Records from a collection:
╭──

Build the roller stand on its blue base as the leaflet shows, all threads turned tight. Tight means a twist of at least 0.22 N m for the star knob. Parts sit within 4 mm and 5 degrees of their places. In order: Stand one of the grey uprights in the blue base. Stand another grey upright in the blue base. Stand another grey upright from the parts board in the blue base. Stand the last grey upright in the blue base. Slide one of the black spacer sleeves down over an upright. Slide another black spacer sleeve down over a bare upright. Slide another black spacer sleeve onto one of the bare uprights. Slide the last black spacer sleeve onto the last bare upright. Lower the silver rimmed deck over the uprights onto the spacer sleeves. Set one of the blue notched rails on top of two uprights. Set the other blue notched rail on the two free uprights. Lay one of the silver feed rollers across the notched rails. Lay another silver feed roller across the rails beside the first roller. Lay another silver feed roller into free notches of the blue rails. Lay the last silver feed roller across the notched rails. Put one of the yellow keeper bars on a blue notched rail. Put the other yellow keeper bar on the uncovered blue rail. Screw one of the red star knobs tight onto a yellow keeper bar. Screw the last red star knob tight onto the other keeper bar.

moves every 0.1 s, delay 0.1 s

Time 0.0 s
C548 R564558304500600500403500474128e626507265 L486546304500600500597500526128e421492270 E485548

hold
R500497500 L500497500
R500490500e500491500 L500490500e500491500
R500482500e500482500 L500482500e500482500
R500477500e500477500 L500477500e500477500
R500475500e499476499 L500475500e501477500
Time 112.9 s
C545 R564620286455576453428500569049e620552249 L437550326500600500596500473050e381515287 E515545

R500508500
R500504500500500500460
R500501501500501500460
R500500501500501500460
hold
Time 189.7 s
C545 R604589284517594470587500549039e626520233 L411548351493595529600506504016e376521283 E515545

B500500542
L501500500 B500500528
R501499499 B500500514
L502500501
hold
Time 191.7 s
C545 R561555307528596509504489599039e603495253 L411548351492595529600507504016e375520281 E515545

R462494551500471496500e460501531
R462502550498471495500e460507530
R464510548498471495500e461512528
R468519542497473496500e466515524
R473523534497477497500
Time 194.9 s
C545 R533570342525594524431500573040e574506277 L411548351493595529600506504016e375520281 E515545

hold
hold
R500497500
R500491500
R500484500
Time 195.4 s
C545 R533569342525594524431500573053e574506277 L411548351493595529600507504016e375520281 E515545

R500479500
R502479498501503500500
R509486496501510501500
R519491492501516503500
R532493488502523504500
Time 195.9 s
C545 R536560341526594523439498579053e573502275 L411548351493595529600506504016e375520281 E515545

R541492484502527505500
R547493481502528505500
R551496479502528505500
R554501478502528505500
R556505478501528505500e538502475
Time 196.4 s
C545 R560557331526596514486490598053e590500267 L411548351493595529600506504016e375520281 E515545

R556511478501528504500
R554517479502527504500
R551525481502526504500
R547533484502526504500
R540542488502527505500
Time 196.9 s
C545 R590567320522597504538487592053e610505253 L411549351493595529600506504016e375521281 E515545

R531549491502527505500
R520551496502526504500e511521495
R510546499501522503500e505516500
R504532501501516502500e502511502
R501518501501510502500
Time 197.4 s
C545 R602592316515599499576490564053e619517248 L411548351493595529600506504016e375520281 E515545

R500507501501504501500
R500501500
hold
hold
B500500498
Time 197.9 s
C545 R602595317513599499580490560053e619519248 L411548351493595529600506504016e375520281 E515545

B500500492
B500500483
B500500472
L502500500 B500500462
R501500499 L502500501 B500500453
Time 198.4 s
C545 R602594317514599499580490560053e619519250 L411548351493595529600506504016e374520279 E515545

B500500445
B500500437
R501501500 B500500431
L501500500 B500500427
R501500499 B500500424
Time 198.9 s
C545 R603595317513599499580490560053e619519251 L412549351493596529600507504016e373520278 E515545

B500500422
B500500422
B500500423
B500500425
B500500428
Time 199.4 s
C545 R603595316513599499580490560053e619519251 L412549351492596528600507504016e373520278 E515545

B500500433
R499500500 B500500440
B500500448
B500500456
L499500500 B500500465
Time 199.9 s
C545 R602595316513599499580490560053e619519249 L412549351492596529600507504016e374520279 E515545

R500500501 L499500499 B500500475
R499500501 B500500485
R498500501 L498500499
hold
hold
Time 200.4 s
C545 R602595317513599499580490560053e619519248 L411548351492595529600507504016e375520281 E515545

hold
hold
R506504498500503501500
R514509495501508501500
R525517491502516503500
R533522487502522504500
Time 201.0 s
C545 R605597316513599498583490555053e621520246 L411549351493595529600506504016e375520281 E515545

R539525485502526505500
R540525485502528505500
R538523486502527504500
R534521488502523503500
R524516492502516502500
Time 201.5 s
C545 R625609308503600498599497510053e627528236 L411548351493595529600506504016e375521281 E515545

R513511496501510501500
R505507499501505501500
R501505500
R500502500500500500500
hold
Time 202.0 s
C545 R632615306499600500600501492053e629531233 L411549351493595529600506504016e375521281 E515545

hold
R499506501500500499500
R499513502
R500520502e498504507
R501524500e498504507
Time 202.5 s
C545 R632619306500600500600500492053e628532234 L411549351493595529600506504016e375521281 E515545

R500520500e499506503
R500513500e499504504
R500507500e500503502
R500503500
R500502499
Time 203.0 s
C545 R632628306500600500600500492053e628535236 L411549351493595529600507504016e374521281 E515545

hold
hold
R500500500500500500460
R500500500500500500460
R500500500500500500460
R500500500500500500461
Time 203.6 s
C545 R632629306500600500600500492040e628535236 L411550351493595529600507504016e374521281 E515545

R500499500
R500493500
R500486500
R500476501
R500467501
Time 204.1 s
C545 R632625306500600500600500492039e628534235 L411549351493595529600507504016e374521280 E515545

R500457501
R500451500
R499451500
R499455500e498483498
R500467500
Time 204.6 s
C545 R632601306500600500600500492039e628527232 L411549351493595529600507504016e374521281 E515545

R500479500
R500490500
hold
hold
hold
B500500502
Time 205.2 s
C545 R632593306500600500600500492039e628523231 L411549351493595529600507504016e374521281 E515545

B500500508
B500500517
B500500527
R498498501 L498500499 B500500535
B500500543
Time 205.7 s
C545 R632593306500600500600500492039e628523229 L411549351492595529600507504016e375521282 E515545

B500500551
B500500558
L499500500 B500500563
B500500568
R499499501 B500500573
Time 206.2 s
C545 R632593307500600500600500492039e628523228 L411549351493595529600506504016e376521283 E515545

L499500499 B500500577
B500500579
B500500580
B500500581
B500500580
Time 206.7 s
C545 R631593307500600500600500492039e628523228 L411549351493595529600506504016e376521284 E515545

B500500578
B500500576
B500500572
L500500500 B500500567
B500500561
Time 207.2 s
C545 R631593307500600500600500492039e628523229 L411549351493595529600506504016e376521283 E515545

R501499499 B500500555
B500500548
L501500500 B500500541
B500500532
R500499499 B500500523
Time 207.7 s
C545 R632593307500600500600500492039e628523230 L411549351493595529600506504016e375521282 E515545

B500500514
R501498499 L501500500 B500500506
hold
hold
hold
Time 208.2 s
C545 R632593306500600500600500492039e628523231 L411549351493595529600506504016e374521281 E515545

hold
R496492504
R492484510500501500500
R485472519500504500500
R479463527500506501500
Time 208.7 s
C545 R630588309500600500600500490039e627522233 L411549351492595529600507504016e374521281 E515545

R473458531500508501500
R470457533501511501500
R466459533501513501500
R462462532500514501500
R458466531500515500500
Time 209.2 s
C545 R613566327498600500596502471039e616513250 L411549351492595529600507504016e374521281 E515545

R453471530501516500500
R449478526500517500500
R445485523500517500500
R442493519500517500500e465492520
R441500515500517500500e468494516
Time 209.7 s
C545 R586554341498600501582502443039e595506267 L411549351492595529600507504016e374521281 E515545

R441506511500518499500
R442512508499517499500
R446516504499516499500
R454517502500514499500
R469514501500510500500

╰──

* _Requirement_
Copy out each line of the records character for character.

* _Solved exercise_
Build the roller stand on its blue base as the leaflet shows, all threads turned tight. Tight means a twist of at least 0.22 N m for the star knob. Parts sit within 4 mm and 5 degrees of their places. In order: Stand one of the grey uprights in the blue base. Stand another grey upright in the blue base. Stand another grey upright from the parts board in the blue base. Stand the last grey upright in the blue base. Slide one of the black spacer sleeves down over an upright. Slide another black spacer sleeve down over a bare upright. Slide another black spacer sleeve onto one of the bare uprights. Slide the last black spacer sleeve onto the last bare upright. Lower the silver rimmed deck over the uprights onto the spacer sleeves. Set one of the blue notched rails on top of two uprights. Set the other blue notched rail on the two free uprights. Lay one of the silver feed rollers across the notched rails. Lay another silver feed roller across the rails beside the first roller. Lay another silver feed roller into free notches of the blue rails. Lay the last silver feed roller across the notched rails. Put one of the yellow keeper bars on a blue notched rail. Put the other yellow keeper bar on the uncovered blue rail. Screw one of the red star knobs tight onto a yellow keeper bar. Screw the last red star knob tight onto the other keeper bar.

moves every 0.1 s, delay 0.1 s

Time 0.0 s
C548 R564558304500600500403500474128e626507265 L486546304500600500597500526128e421492270 E485548

hold
R500497500 L500497500
R500490500e500491500 L500490500e500491500
R500482500e500482500 L500482500e500482500
R500477500e500477500 L500477500e500477500
R500475500e499476499 L500475500e501477500
Time 112.9 s
C545 R564620286455576453428500569049e620552249 L437550326500600500596500473050e381515287 E515545

R500508500
R500504500500500500460
R500501501500501500460
R500500501500501500460
hold
Time 189.7 s
C545 R604589284517594470587500549039e626520233 L411548351493595529600506504016e376521283 E515545

B500500542
L501500500 B500500528
R501499499 B500500514
L502500501
hold
Time 191.7 s
C545 R561555307528596509504489599039e603495253 L411548351492595529600507504016e375520281 E515545

R462494551500471496500e460501531
R462502550498471495500e460507530
R464510548498471495500e461512528
R468519542497473496500e466515524
R473523534497477497500
Time 194.9 s
C545 R533570342525594524431500573040e574506277 L411548351493595529600506504016e375520281 E515545

hold
hold
R500497500
R500491500
R500484500
Time 195.4 s
C545 R533569342525594524431500573053e574506277 L411548351493595529600507504016e375520281 E515545

R500479500
R502479498501503500500
R509486496501510501500
R519491492501516503500
R532493488502523504500
Time 195.9 s
C545 R536560341526594523439498579053e573502275 L411548351493595529600506504016e375520281 E515545

R541492484502527505500
R547493481502528505500
R551496479502528505500
R554501478502528505500
R556505478501528505500e538502475
Time 196.4 s
C545 R560557331526596514486490598053e590500267 L411548351493595529600506504016e375520281 E515545

R556511478501528504500
R554517479502527504500
R551525481502526504500
R547533484502526504500
R540542488502527505500
Time 196.9 s
C545 R590567320522597504538487592053e610505253 L411549351493595529600506504016e375521281 E515545

R531549491502527505500
R520551496502526504500e511521495
R510546499501522503500e505516500
R504532501501516502500e502511502
R501518501501510502500
Time 197.4 s
C545 R602592316515599499576490564053e619517248 L411548351493595529600506504016e375520281 E515545

R500507501501504501500
R500501500
hold
hold
B500500498
Time 197.9 s
C545 R602595317513599499580490560053e619519248 L411548351493595529600506504016e375520281 E515545

B500500492
B500500483
B500500472
L502500500 B500500462
R501500499 L502500501 B500500453
Time 198.4 s
C545 R602594317514599499580490560053e619519250 L411548351493595529600506504016e374520279 E515545

B500500445
B500500437
R501501500 B500500431
L501500500 B500500427
R501500499 B500500424
Time 198.9 s
C545 R603595317513599499580490560053e619519251 L412549351493596529600507504016e373520278 E515545

B500500422
B500500422
B500500423
B500500425
B500500428
Time 199.4 s
C545 R603595316513599499580490560053e619519251 L412549351492596528600507504016e373520278 E515545

B500500433
R499500500 B500500440
B500500448
B500500456
L499500500 B500500465
Time 199.9 s
C545 R602595316513599499580490560053e619519249 L412549351492596529600507504016e374520279 E515545

R500500501 L499500499 B500500475
R499500501 B500500485
R498500501 L498500499
hold
hold
Time 200.4 s
C545 R602595317513599499580490560053e619519248 L411548351492595529600507504016e375520281 E515545

hold
hold
R506504498500503501500
R514509495501508501500
R525517491502516503500
R533522487502522504500
Time 201.0 s
C545 R605597316513599498583490555053e621520246 L411549351493595529600506504016e375520281 E515545

R539525485502526505500
R540525485502528505500
R538523486502527504500
R534521488502523503500
R524516492502516502500
Time 201.5 s
C545 R625609308503600498599497510053e627528236 L411548351493595529600506504016e375521281 E515545

R513511496501510501500
R505507499501505501500
R501505500
R500502500500500500500
hold
Time 202.0 s
C545 R632615306499600500600501492053e629531233 L411549351493595529600506504016e375521281 E515545

hold
R499506501500500499500
R499513502
R500520502e498504507
R501524500e498504507
Time 202.5 s
C545 R632619306500600500600500492053e628532234 L411549351493595529600506504016e375521281 E515545

R500520500e499506503
R500513500e499504504
R500507500e500503502
R500503500
R500502499
Time 203.0 s
C545 R632628306500600500600500492053e628535236 L411549351493595529600507504016e374521281 E515545

hold
hold
R500500500500500500460
R500500500500500500460
R500500500500500500460
R500500500500500500461
Time 203.6 s
C545 R632629306500600500600500492040e628535236 L411550351493595529600507504016e374521281 E515545

R500499500
R500493500
R500486500
R500476501
R500467501
Time 204.1 s
C545 R632625306500600500600500492039e628534235 L411549351493595529600507504016e374521280 E515545

R500457501
R500451500
R499451500
R499455500e498483498
R500467500
Time 204.6 s
C545 R632601306500600500600500492039e628527232 L411549351493595529600507504016e374521281 E515545

R500479500
R500490500
hold
hold
hold
B500500502
Time 205.2 s
C545 R632593306500600500600500492039e628523231 L411549351493595529600507504016e374521281 E515545

B500500508
B500500517
B500500527
R498498501 L498500499 B500500535
B500500543
Time 205.7 s
C545 R632593306500600500600500492039e628523229 L411549351492595529600507504016e375521282 E515545

B500500551
B500500558
L499500500 B500500563
B500500568
R499499501 B500500573
Time 206.2 s
C545 R632593307500600500600500492039e628523228 L411549351493595529600506504016e376521283 E515545

L499500499 B500500577
B500500579
B500500580
B500500581
B500500580
Time 206.7 s
C545 R631593307500600500600500492039e628523228 L411549351493595529600506504016e376521284 E515545

B500500578
B500500576
B500500572
L500500500 B500500567
B500500561
Time 207.2 s
C545 R631593307500600500600500492039e628523229 L411549351493595529600506504016e376521283 E515545

R501499499 B500500555
B500500548
L501500500 B500500541
B500500532
R500499499 B500500523
Time 207.7 s
C545 R632593307500600500600500492039e628523230 L411549351493595529600506504016e375521282 E515545

B500500514
R501498499 L501500500 B500500506
hold
hold
hold
Time 208.2 s
C545 R632593306500600500600500492039e628523231 L411549351493595529600506504016e374521281 E515545

hold
R496492504
R492484510500501500500
R485472519500504500500
R479463527500506501500
Time 208.7 s
C545 R630588309500600500600500490039e627522233 L411549351492595529600507504016e374521281 E515545

R473458531500508501500
R470457533501511501500
R466459533501513501500
R462462532500514501500
R458466531500515500500
Time 209.2 s
C545 R613566327498600500596502471039e616513250 L411549351492595529600507504016e374521281 E515545

R453471530501516500500
R449478526500517500500
R445485523500517500500
R442493519500517500500e465492520
R441500515500517500500e468494516
Time 209.7 s
C545 R586554341498600501582502443039e595506267 L411549351492595529600507504016e374521281 E515545

R441506511500518499500
R442512508499517499500
R446516504499516499500
R454517502500514499500
R469514501500510500500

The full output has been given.